Na sessão administrativa desta terça-feira (8), o Plenário aprovou, por unanimidade, os pedidos de envio de tropas federais para o Maranhão (MA) e para a 37ª Zona Eleitoral do Piauí (PI).

A atuação das Forças Armadas nessas localidades tem como finalidade assegurar o cumprimento das etapas de votação e apuração, além de contribuir para a manutenção da ordem e da normalidade do pleito.

Pedidos aprovados

Os primeiros pedidos de requisição de força federal para as Eleições 2026 foram aprovados pelo TSE em 27 de agosto. Na ocasião, os ministros autorizaram, por unanimidade, os primeiros pedidos destinados à GVA para mais de uma centena de municípios do Acre, Ceará, Piauí, Rio de Janeiro e Tocantins.

Entre as localidades contempladas, estão as capitais Rio de Janeiro (RJ), Fortaleza (CE), Teresina (PI) e Rio Branco (AC), além de aldeias indígenas, municípios de difícil acesso, regiões de fronteira e localidades ribeirinhas.

Em 1º de setembro, o Plenário aprovou pedidos para 30 municípios de Mato Grosso (MT) e de 10 municípios de Mato Grosso do Sul (MS). As tropas atuarão durante o 1º turno para reforçar a segurança e garantir a ordem pública nos locais de votação.

Na sessão desta terça-feira (8), foram aprovados os pedidos referentes ao Maranhão e à 37ª Zona Eleitoral do Piauí.

Fundamento normativo

A requisição de força federal está prevista no Código Eleitoral e no Decreto nº 3.897/2001, que fixa diretrizes para o emprego das Forças Armadas na garantia da lei e da ordem. A matéria também é regulamentada pela Resolução TSE nº 21.843/2004.

De acordo com a norma, a atuação da força federal deve assegurar o cumprimento da lei e das decisões da Justiça Eleitoral, com o objetivo de garantir o livre exercício do voto, a normalidade da votação e a apuração dos resultados.

Como funciona

Os pedidos de Garantia da Votação e da Apuração (GVA) são encaminhados pelos TREs ao TSE com base na avaliação dos cenários locais.

Novas solicitações ainda poderão ser apresentadas pelos tribunais regionais, caso sejam identificadas situações que demandem reforço das forças federais. O emprego de força federal envolve a atuação do Exército, da Marinha e da Aeronáutica.
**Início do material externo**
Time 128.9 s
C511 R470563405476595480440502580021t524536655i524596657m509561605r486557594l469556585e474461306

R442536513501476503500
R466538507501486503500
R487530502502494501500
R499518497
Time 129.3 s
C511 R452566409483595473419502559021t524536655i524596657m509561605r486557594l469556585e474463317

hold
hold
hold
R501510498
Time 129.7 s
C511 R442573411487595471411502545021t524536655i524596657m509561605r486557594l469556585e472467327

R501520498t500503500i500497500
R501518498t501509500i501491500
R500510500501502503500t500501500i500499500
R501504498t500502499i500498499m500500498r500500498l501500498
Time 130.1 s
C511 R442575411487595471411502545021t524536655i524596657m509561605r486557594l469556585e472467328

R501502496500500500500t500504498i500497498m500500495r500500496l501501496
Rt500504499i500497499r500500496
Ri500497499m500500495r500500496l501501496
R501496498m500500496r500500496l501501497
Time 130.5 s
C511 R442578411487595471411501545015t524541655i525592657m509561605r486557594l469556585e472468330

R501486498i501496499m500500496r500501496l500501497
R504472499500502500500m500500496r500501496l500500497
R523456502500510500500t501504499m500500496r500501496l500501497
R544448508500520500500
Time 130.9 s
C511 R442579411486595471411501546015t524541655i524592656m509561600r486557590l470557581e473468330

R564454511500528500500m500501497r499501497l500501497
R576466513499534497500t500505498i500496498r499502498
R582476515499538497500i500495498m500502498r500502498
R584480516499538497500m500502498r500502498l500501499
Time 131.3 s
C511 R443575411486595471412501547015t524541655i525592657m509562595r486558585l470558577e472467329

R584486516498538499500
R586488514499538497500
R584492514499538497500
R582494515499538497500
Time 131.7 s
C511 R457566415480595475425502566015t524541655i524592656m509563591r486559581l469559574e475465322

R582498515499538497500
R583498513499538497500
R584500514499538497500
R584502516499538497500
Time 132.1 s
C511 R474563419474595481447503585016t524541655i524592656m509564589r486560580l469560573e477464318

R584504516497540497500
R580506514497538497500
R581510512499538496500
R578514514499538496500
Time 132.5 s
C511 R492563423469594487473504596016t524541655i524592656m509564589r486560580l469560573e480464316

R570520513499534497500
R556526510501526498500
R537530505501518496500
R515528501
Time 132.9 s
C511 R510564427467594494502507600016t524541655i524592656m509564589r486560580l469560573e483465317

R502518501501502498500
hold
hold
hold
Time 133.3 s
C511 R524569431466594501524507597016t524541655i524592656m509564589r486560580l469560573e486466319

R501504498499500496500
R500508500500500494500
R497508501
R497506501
Cabe ao Plenário do TSE analisar e aprovar ou não os pedidos. Após a aprovação, as solicitações são encaminhadas ao Ministério da Defesa, responsável pelo planejamento e pela execução das ações pelas Forças Armadas.

Do apoio logístico à realização do pleito

Outra contribuição prestada pelas Forças Armadas às eleições é o apoio logístico para o transporte de colaboradores e materiais a localidades de difícil acesso.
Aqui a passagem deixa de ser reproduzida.